Argument Description Default Value Purpose
AZURE_LOCATION Specifies the Azure region/location where resources will be created (e.g., westus, eastus). westus Determines the geographic region for the Azure resources, which can impact performance and cost.
STEM_NAME A base name used as a prefix for naming resources. msgen2025 Ensures consistent and identifiable naming of all resources created by the script.
RESOURCE_GROUP The name of the Azure resource group where the VM and associated resources will be created. ${STEM_NAME}-vm Groups Azure resources (VM, networking, storage, etc.) into a logical container for management.
IDENTITY_RESOURCE_GROUP The name of the Azure resource group where the managed identity is created. ${STEM_NAME}-identity Separates identity resources from other resources for organizational or security purposes.

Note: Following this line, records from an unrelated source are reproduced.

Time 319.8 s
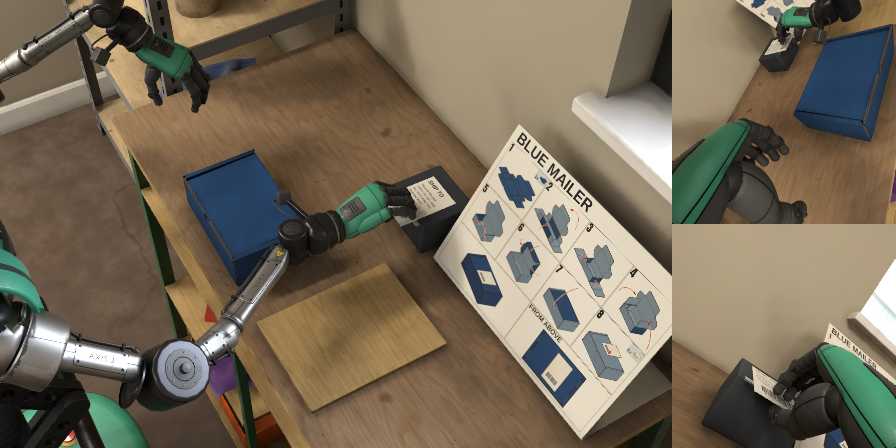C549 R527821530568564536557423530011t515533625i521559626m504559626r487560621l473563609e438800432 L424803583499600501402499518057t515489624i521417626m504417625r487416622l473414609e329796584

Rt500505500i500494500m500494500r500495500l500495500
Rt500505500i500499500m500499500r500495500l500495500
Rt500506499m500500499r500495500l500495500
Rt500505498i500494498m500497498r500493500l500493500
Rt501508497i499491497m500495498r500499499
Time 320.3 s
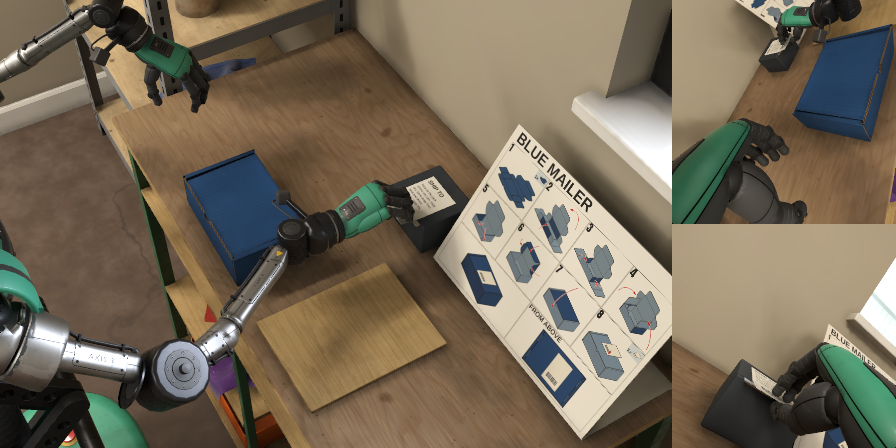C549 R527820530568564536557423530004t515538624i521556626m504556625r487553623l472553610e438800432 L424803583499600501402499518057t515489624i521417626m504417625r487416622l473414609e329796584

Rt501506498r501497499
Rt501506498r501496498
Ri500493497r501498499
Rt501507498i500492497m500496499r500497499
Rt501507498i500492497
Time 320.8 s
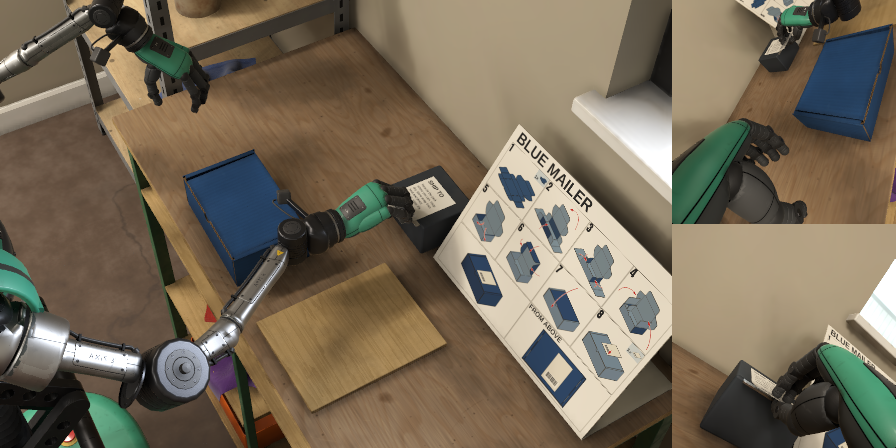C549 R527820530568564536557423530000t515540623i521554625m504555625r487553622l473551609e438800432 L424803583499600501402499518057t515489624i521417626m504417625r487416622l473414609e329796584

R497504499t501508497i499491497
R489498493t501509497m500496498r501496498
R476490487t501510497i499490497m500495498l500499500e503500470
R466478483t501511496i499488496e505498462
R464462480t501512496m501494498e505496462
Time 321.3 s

IDENTITY_NAME The name of the Azure managed identity to be created or used. ${STEM_NAME}-identity Provides the managed identity for authenticating the VM and performing operations like file transfers.
VM_SIZE Specifies the size of the VM to be created (e.g., CPU cores, memory). Standard_D64d_v5 Customizes the VM's capacity based on workload requirements.
INPUT_URL1 URL of the first input file to be downloaded and processed. None (mandatory) Provides the location of the primary input dataset.
INPUT_URL2 URL of the second input file (optional). None (optional) Allows for a secondary input dataset to be downloaded and processed if available.
OUTPUT_URL_PREFIX The URL prefix for uploading the output files generated by the workflow. None (mandatory) Specifies the destination where processed results will be stored (e.g., Azure Blob Storage).